Brioche is considered a Viennoiserie. It is made in the same basic way as bread, but has the richer aspect of a pastry because of the extra addition of eggs, butter, liquid (milk, water, cream, and, sometimes, brandy) and occasionally a bit of sugar. Brioche, along with pain au lait and pain aux raisins — which are commonly eaten at breakfast or as a snack — form a leavened subgroup of Viennoiserie. Brioche is often cooked with fruit or chocolate chips and served as a pastry or as the basis of a dessert with many local variations in added ingredients, fillings or toppings.

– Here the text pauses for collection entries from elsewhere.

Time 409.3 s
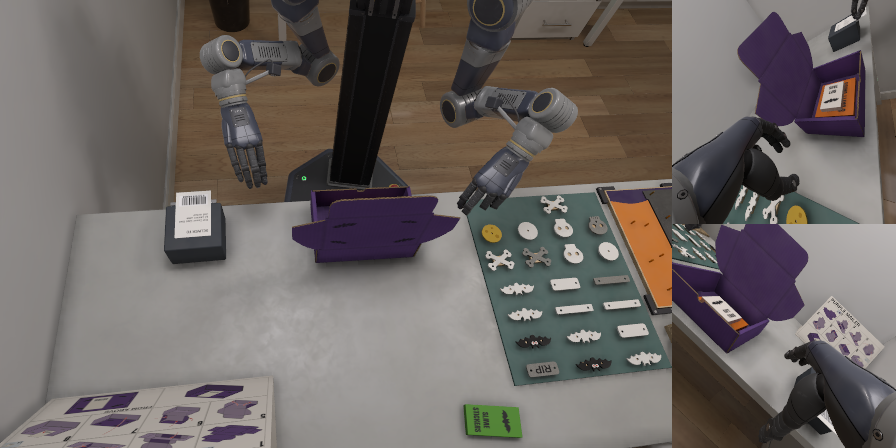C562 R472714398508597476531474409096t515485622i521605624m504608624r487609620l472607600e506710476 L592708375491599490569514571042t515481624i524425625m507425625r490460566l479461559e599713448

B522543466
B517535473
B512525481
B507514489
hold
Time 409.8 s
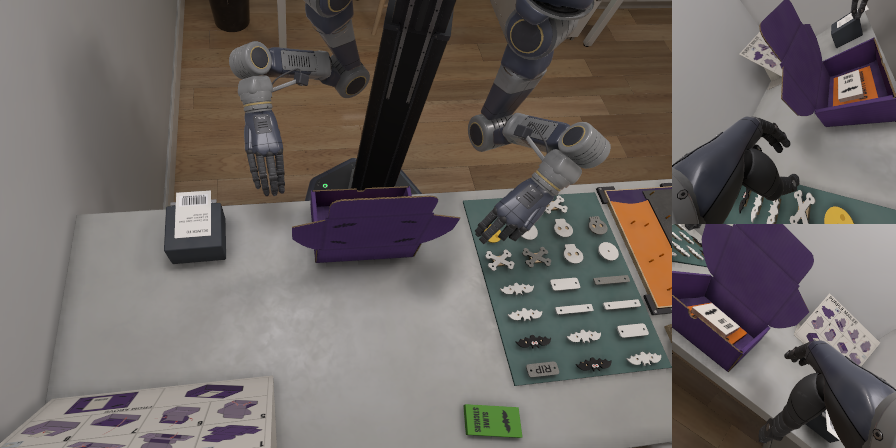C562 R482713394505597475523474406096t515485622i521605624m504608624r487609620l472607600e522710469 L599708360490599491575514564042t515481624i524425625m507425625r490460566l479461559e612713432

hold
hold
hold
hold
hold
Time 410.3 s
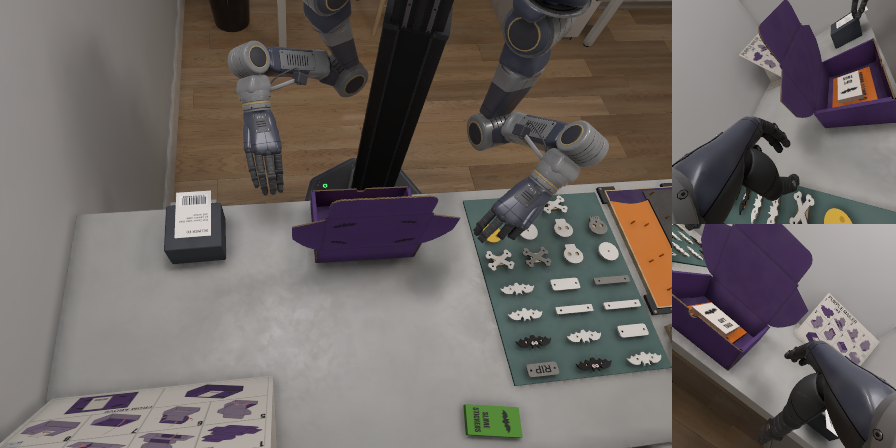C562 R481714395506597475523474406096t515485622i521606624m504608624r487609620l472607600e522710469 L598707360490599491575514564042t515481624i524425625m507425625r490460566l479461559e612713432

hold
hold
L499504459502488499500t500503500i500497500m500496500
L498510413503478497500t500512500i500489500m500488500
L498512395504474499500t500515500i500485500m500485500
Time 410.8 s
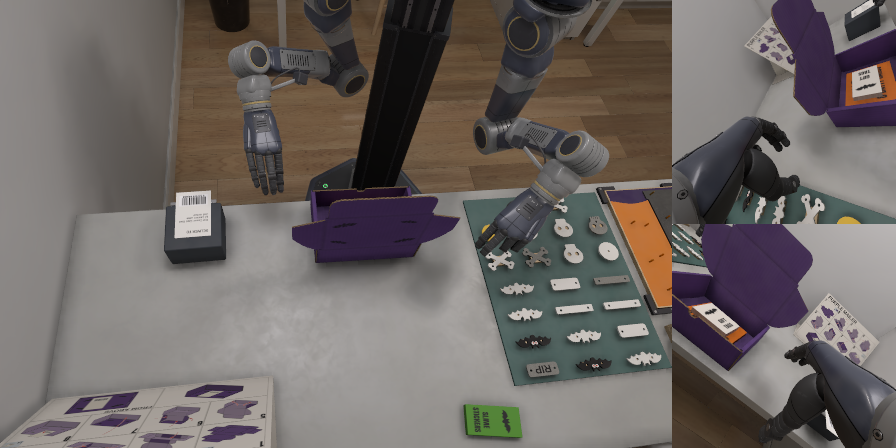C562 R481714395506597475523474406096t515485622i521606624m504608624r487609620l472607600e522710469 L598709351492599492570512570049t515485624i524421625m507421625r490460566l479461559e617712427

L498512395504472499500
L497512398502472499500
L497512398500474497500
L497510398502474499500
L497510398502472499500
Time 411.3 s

That is according to google.  This bread is made in France!!  Good to know!!!
That's what it looks like: BTW

Bloody Mary Cheeseburgers
(serves 4)

Burgers: 1 1/2 lbs ground beef chuck
2 tablespoons Worcestershire sauce
2 rounded tablespoons prepared horseradish
1 tablespoon Tabasco Sauce
A small handful of celery tops and leaves, finely chopped
1/4 cup good-quality ketchup, such as Heinz Organic, or Heinz chili sauce
1/2 cup Ritz cracker crumbs or fine dry breadcrumbs
1 egg yolk, lightly beaten
Kosher salt and coarsely ground pepper
1 tablespoon of EVOO
4 slices deli-sliced sharp cheddar cheese

3/4 cup good quality ketchup
1 rounded tablespoon prepared horseradish
1 tablespoon Worcestershire sauce
1 tablespoon fresh lemon juice
2 teaspoons Tabasco sauce
2 tablespoons minced celery tops
coarsely ground pepper

4 brioche rolls, split and toasted

Heat a large cast-iron skillet or griddle over medium high heat.  Make the burgers: In a large bowl, combine the beef, Worcestershire sauce, horseradish, Tabasco, celery, ketchup or chili sauce, cracker crumbs, and egg yolk. Season with kosher salt (it makes a nice crust) and pepper and mix thoroughly.  Score the meat into 4 equal portions and form them into patties slightly thinner at the center than at the edges for even cooking and to ensure a flat surface (burgers plump as they cook).  Add the EVOO, 1 turn of the pan, to the hot skillet.  Cook the burgers, flipping once, 10 minutes for medium (adjust the timing for rarer or more well done burgers).  Top the burgers with the cheese for the last 2 minutes of cooking, tenting the skillet with aluminum foil, if you like, to help melt the cheese.
While the burgers are cooking, make the sauce: Stir the ketchup, horseradish, Worcestershire sauce, lemon juice, Tabasco, and minced celery together in a small bowl.  Season with pepper.
Place the burgers on the roll bottoms and top with the sauce.  Set the roll tops in place.